- Location: 2400 East 82nd Street, Chicago, Illinois
- Coordinates: 41°44′48″N 87°33′54″W﻿ / ﻿41.7467°N 87.5649°W
- Area: 2.98 acres (1.21 ha)
- Established: 1945
- Owner: Chicago Park District
- Operator: Chicago Park District

= Eckersall Park and Stadium =

Recreation facilities in Chicago, Illinois

Eckersall Park and Eckersall Stadium are recreation facilities located in the South Chicago neighborhood of Chicago, Illinois. The adjacently-located facilities, respectively, are a Chicago Park District (CPD) park and a Chicago Public Schools sports stadium. The park was created by the CPD as part of new parks construction program undertaken in the years after World War II.

==Park==

The Chicago Park District park occupies 2.98 acre of land. It features a playground outdoor outdoor basketball court, and a field.

The park was constructed as part of a CPD initiative to establish new parks in the years following World War II. This followed a long period in which the city's park system had seen no new parks added. A "Ten Year Plan" was outlined which identified 43 sites in the city to prioritize the establishment of new parks, targeting previously underdeveloped neighborhoods that lacked recreational facilities and were now experiencing post-war population growth. The program was estimated to cost $60 million, and the park district began selling $24 million in municipal bonds in 1945 to fund its first phase. One of the first properties acquired 3 acre of land in the South Chicago neighborhood for Eckersall Park.

Both the park and the adjacent stadium are named for Walter Eckersall.

==Stadium==

Adjacent to the CPD-operated playground is Eckersall Stadium, a sports facility operated by Chicago Public Schools (CPS). It is one of seven stadiums operated by Chicago Public Schools, which play host to Chicago Public League sporting events. As of 2022, it was the site of approximately 1,000 games each year.

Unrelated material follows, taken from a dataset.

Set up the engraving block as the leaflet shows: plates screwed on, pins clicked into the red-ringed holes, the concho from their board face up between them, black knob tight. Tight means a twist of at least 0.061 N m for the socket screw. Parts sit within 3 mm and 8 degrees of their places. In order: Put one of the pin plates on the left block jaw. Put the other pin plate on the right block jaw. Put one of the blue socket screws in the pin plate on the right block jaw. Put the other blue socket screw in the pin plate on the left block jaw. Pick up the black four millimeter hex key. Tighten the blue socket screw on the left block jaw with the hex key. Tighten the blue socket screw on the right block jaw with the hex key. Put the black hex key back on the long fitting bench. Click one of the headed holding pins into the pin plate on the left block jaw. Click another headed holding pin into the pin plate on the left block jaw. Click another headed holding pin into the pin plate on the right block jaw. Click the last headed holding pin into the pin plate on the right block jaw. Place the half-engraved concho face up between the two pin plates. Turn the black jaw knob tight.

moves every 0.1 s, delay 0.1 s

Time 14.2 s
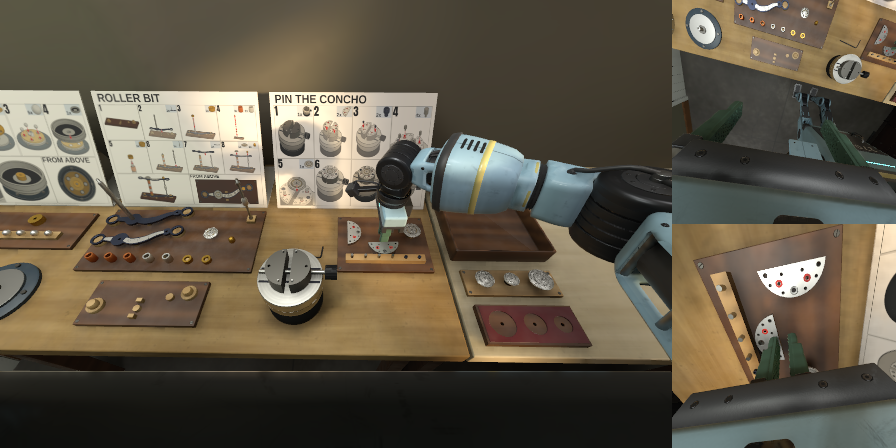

The stadium was built in 1949. It was renovated in 2018 and 2024. The 2018 renovations of the stadium were completed as part of the Chicago city government's "Building on Burnham" parks renovation plan, an initiative which the city launched in 2011. In August 2018, Mayor Rahm Emanuel and area alderman Gregory Mitchell participated in a ribbon cutting ceremony marking the completion of that renovation. The renovation was touted as enhancing the venue's quality as a community asset that the local government planned to continue using for community events, including local Special Olympics competitions. CPS played a role in shaping the renovations. The renovations added artificial turf to the football field, renovated the running track, and added new facilities for the staging of discus, high jump, pole vault, and shot put competitions.

At one time, the Chicago Catholic League football team of Mount Carmel High School played their home games at the stadium. However, the team left for Gately Stadium, where they played for many decades before moving to an on-campus venue in 2019.

The stadium and adjacent park were used as a filming location for the film The Express: The Ernie Davis Story, released in 2008.